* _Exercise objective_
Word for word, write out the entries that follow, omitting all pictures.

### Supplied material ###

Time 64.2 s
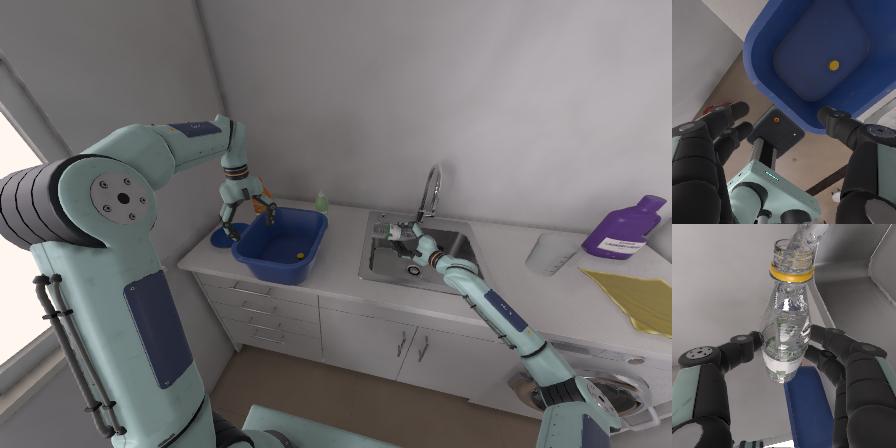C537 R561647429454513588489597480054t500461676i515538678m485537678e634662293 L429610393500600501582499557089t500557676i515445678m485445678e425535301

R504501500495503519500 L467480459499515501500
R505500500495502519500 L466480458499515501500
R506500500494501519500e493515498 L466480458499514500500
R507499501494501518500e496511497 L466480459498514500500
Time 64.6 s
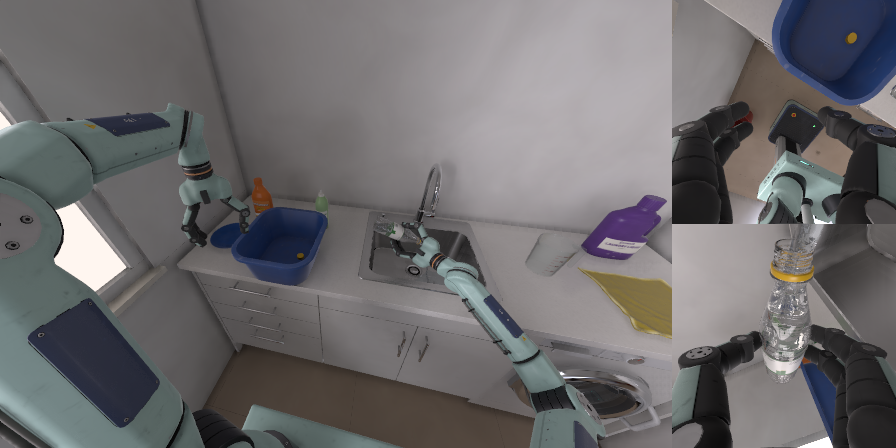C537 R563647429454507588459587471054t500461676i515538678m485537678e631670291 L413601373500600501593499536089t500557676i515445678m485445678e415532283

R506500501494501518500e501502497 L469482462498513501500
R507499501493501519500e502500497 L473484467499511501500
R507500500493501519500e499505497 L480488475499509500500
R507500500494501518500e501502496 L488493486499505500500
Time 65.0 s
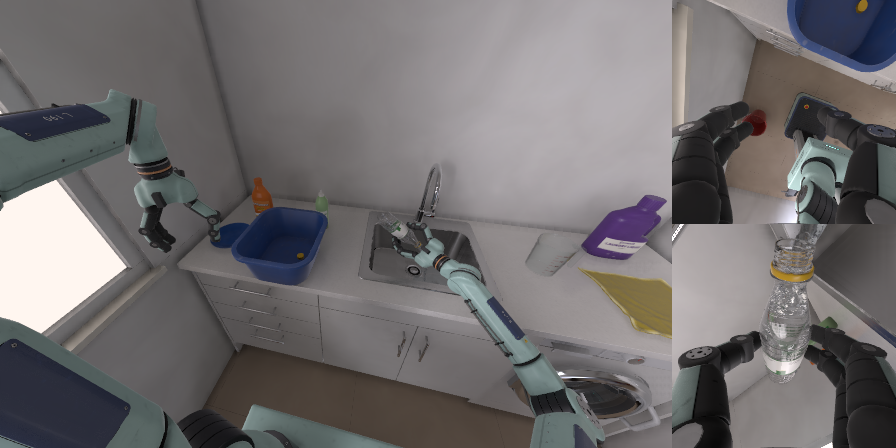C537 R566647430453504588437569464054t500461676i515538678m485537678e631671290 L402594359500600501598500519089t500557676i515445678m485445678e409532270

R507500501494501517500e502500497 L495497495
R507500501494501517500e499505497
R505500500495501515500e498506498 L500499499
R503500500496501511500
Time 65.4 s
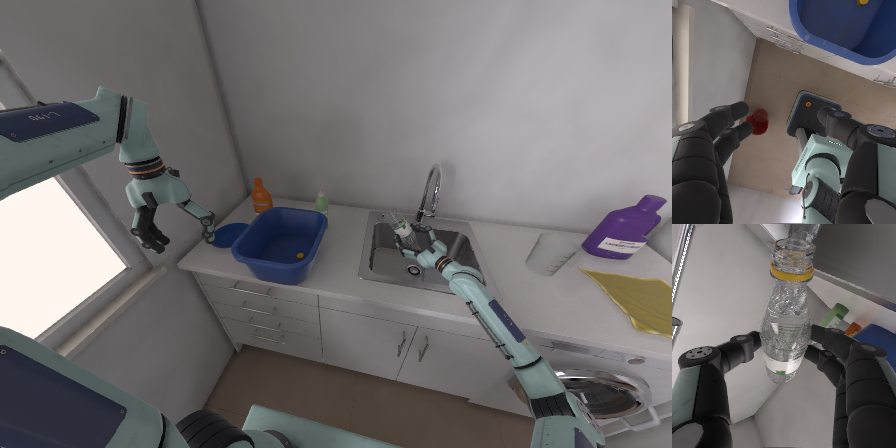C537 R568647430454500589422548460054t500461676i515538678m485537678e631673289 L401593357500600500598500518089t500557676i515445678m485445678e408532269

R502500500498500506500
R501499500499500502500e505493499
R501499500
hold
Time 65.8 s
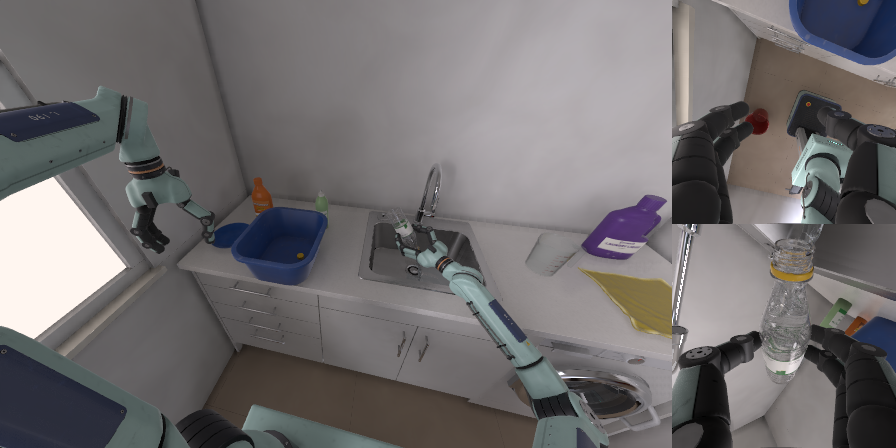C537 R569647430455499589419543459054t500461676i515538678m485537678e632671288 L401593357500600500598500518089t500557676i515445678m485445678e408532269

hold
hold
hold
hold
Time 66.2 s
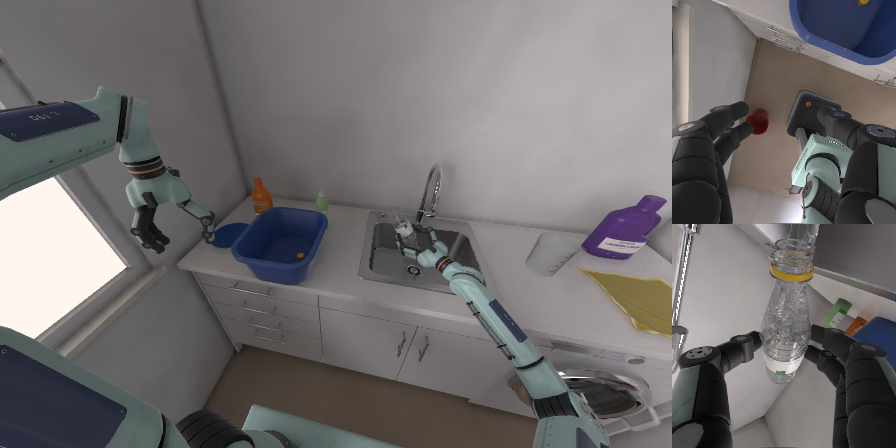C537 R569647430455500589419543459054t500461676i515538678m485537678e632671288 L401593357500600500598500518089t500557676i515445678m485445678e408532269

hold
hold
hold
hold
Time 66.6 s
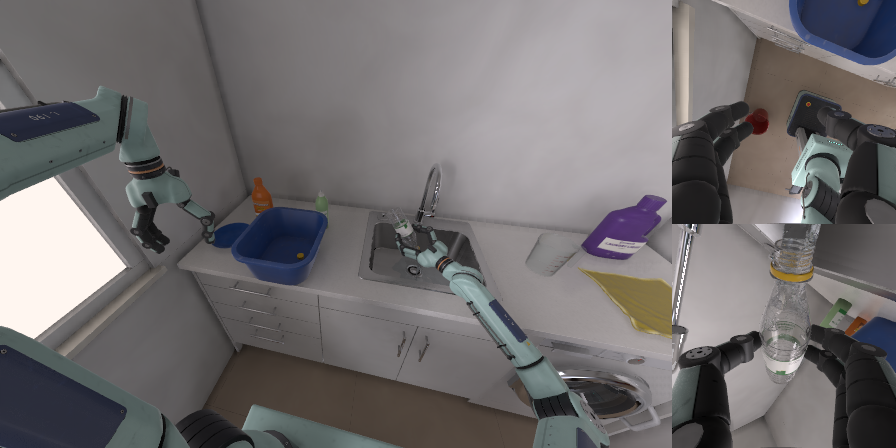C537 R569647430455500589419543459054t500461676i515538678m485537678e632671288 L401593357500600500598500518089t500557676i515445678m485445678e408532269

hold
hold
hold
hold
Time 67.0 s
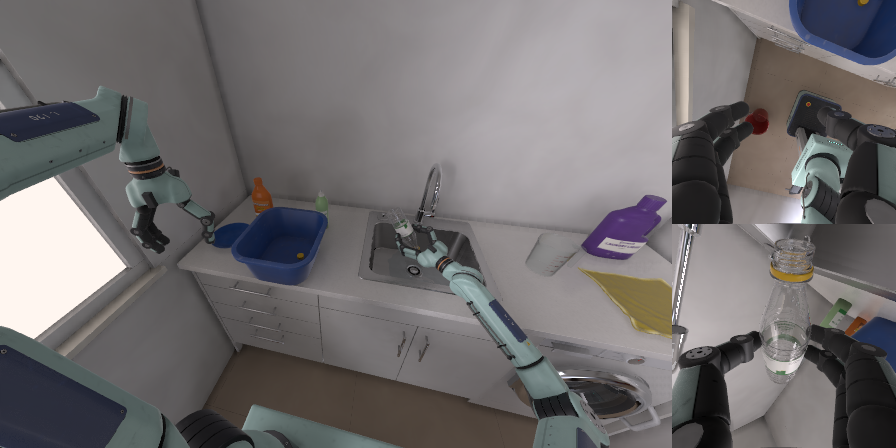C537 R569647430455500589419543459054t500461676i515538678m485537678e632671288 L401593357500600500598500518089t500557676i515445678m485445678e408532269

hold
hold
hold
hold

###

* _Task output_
Time 64.2 s
C537 R561647429454513588489597480054t500461676i515538678m485537678e634662293 L429610393500600501582499557089t500557676i515445678m485445678e425535301

R504501500495503519500 L467480459499515501500
R505500500495502519500 L466480458499515501500
R506500500494501519500e493515498 L466480458499514500500
R507499501494501518500e496511497 L466480459498514500500
Time 64.6 s
C537 R563647429454507588459587471054t500461676i515538678m485537678e631670291 L413601373500600501593499536089t500557676i515445678m485445678e415532283

R506500501494501518500e501502497 L469482462498513501500
R507499501493501519500e502500497 L473484467499511501500
R507500500493501519500e499505497 L480488475499509500500
R507500500494501518500e501502496 L488493486499505500500
Time 65.0 s
C537 R566647430453504588437569464054t500461676i515538678m485537678e631671290 L402594359500600501598500519089t500557676i515445678m485445678e409532270

R507500501494501517500e502500497 L495497495
R507500501494501517500e499505497
R505500500495501515500e498506498 L500499499
R503500500496501511500
Time 65.4 s
C537 R568647430454500589422548460054t500461676i515538678m485537678e631673289 L401593357500600500598500518089t500557676i515445678m485445678e408532269

R502500500498500506500
R501499500499500502500e505493499
R501499500
hold
Time 65.8 s
C537 R569647430455499589419543459054t500461676i515538678m485537678e632671288 L401593357500600500598500518089t500557676i515445678m485445678e408532269

hold
hold
hold
hold
Time 66.2 s
C537 R569647430455500589419543459054t500461676i515538678m485537678e632671288 L401593357500600500598500518089t500557676i515445678m485445678e408532269

hold
hold
hold
hold
Time 66.6 s
C537 R569647430455500589419543459054t500461676i515538678m485537678e632671288 L401593357500600500598500518089t500557676i515445678m485445678e408532269

hold
hold
hold
hold
Time 67.0 s
C537 R569647430455500589419543459054t500461676i515538678m485537678e632671288 L401593357500600500598500518089t500557676i515445678m485445678e408532269

hold
hold
hold
hold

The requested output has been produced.